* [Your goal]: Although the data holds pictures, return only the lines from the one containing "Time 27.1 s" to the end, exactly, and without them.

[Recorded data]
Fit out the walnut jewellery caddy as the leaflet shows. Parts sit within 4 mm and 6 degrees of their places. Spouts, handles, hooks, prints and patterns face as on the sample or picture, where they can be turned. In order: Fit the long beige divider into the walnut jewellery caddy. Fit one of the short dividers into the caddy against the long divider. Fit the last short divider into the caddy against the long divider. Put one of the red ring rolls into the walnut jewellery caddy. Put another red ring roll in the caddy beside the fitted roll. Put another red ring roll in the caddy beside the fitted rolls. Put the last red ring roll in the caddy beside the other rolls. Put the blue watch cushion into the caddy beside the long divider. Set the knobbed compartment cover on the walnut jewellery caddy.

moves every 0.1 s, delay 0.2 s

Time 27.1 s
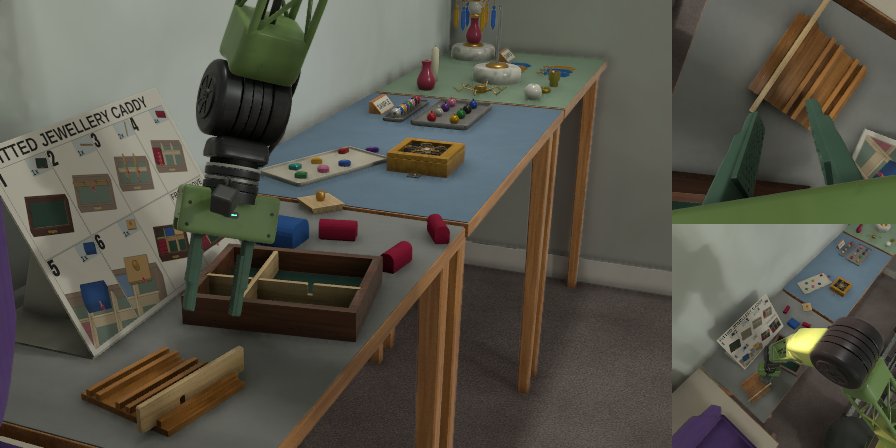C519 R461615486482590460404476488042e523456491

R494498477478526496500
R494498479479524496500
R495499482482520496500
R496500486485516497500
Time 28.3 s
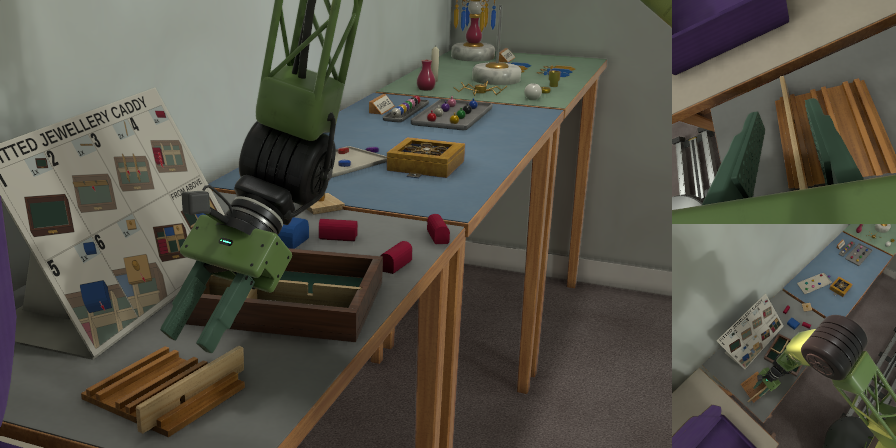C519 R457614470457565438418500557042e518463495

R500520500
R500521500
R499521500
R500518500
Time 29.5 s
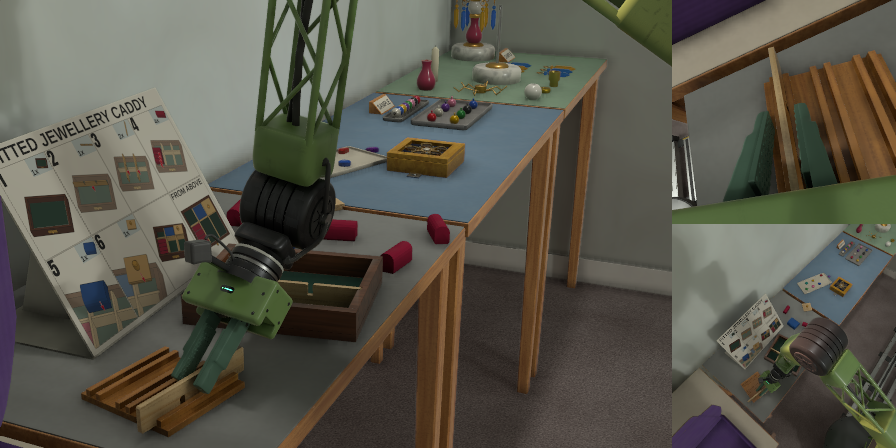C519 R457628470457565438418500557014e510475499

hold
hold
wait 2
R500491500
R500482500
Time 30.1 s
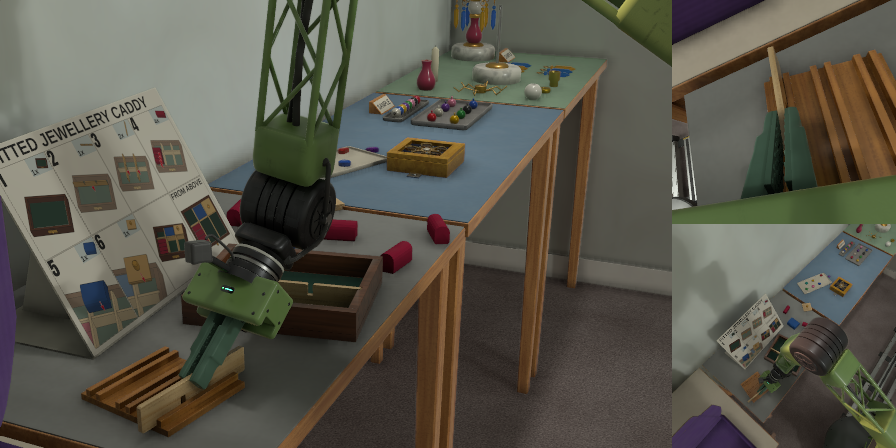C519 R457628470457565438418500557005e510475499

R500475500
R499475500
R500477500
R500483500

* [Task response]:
Time 27.1 s
C519 R461615486482590460404476488042e523456491

R494498477478526496500
R494498479479524496500
R495499482482520496500
R496500486485516497500
Time 28.3 s
C519 R457614470457565438418500557042e518463495

R500520500
R500521500
R499521500
R500518500
Time 29.5 s
C519 R457628470457565438418500557014e510475499

hold
hold
wait 2
R500491500
R500482500
Time 30.1 s
C519 R457628470457565438418500557005e510475499

R500475500
R499475500
R500477500
R500483500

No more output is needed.